I’ve recently jumped into the activated nut milk bandwagon and am loving it!
Whilst some may think that activated nuts sounds like a modern fad, most traditional cultures soak, sprout and ferment nuts and grains and this has been in practice for centuries. It’s not that it’s been invented, rather it’s being re-discovered.
Activating nuts and seeds is the process of soaking raw nuts and seeds in salt water for a period of time that is long enough to start the nuts and seeds germinating. This process is believed to breakdown the Phytic Acid in the nuts and seeds and in turn you get what raw foodies call a “live” nut full of accessible nutrients that beforehand where bonded up in the Phytic Acid.
Phytic acid binds with minerals and stops our bodies from absorbing these major nutrients properly. Enzyme inhibitors in the nuts can also interfere with our natural digestive enzymes, further reducing our ability to digest and uptake nutrients.
Whilst phytic acid and enzyme inhibitors naturally occur within growing nuts, they are not so compatible with the human body. Whilst a moderate intake of phytates may be associated with lowered cancer risk, an excessive intake may interfere with our bodies’ digestion and absorption.
As nuts have loads of goodness, we want to extract all their rich benefits when we eat them. However, much of this goodness is essentially ‘locked up’ by enzyme inhibitors and phytic acid, preventing our body from absorbing nuts’ nutrients fully. So what can we do about it? We activate them!
Activation stimulates the early germination and sprouting process within the nut and seed. This has a twofold benefit; firstly, enzyme inhibitors are disarmed so that the plant can begin its next stage of growth. At the same time, phytic acid levels drop as the nut taps into this energy store in preparation for its impending growth spurt.

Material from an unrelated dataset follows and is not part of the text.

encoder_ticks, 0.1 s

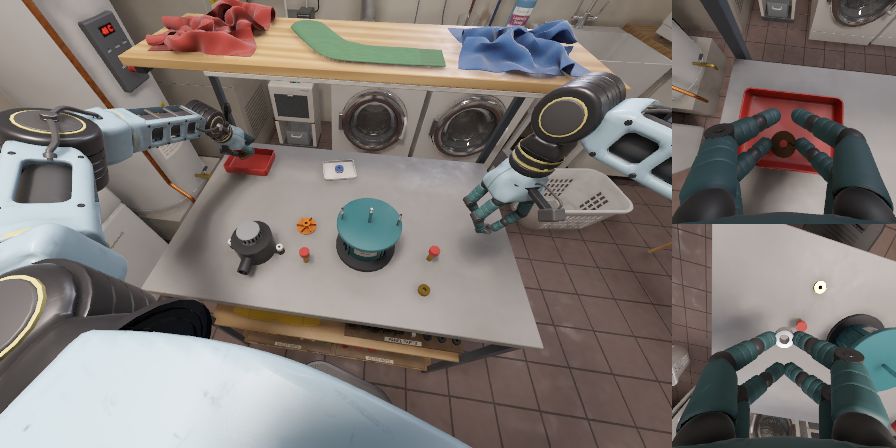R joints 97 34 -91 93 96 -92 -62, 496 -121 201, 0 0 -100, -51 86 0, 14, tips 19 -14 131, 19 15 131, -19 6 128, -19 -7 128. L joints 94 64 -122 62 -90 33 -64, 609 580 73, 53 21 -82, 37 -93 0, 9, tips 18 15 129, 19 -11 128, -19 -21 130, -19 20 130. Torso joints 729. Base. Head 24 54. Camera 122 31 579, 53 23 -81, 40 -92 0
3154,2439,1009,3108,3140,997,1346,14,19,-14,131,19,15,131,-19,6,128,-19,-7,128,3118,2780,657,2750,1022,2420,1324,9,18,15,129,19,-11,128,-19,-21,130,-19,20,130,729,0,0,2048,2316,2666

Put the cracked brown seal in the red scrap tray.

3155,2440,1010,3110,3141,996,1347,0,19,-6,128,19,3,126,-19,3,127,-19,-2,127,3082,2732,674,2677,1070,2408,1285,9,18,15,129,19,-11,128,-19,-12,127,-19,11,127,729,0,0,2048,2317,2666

Soaking and sprouting mimics germination, essentially waking up the nut or seed so that we can absorb the highest amount of nutrition it has to offer.
The good news? The substances which block nutrient absorption are disabled, whilst the other beneficial nutrients remain intact. We end up with a delicious, nutritious snack that our bodies can easily digest and absorb!
Are Activated Nuts better for you?
Activated nuts are not only great because they don’t contain enzyme inhibitors and phytic acid. They’re also great because they contain more readily available nutrients.
The process of activating causes the levels of proteins and essential vitamins to increase above those of un-activated nuts. They’re easier to digest, gentler on tummies and because they’ve started to sprout, they’re alive again and chock-full of nutrients! There are many reports of people who couldn’t eat nuts before, but who can now tolerate eating nuts and seeds that have been activated.
How To Consume Activated Nuts
Once the nuts have been soaked for 7-12 hours in warm water and salt, they are then rinsed, drained and dehydrated in a very low temperature oven or dehydrator. The dried nuts are then stored in an airtight container.
Activated nuts can also be pulverized with water using cold press method, poured through a nut milk bag, cheesecloth or other fine mesh strainer to separate the pulp from the liquid. Sweeteners like maple syrup, honey or coconut nectar can be added. Nut milk is indeed a very refreshing and wholesome beverage for the whole family, except for children below 2 years of age and those who are allergic to tree nuts.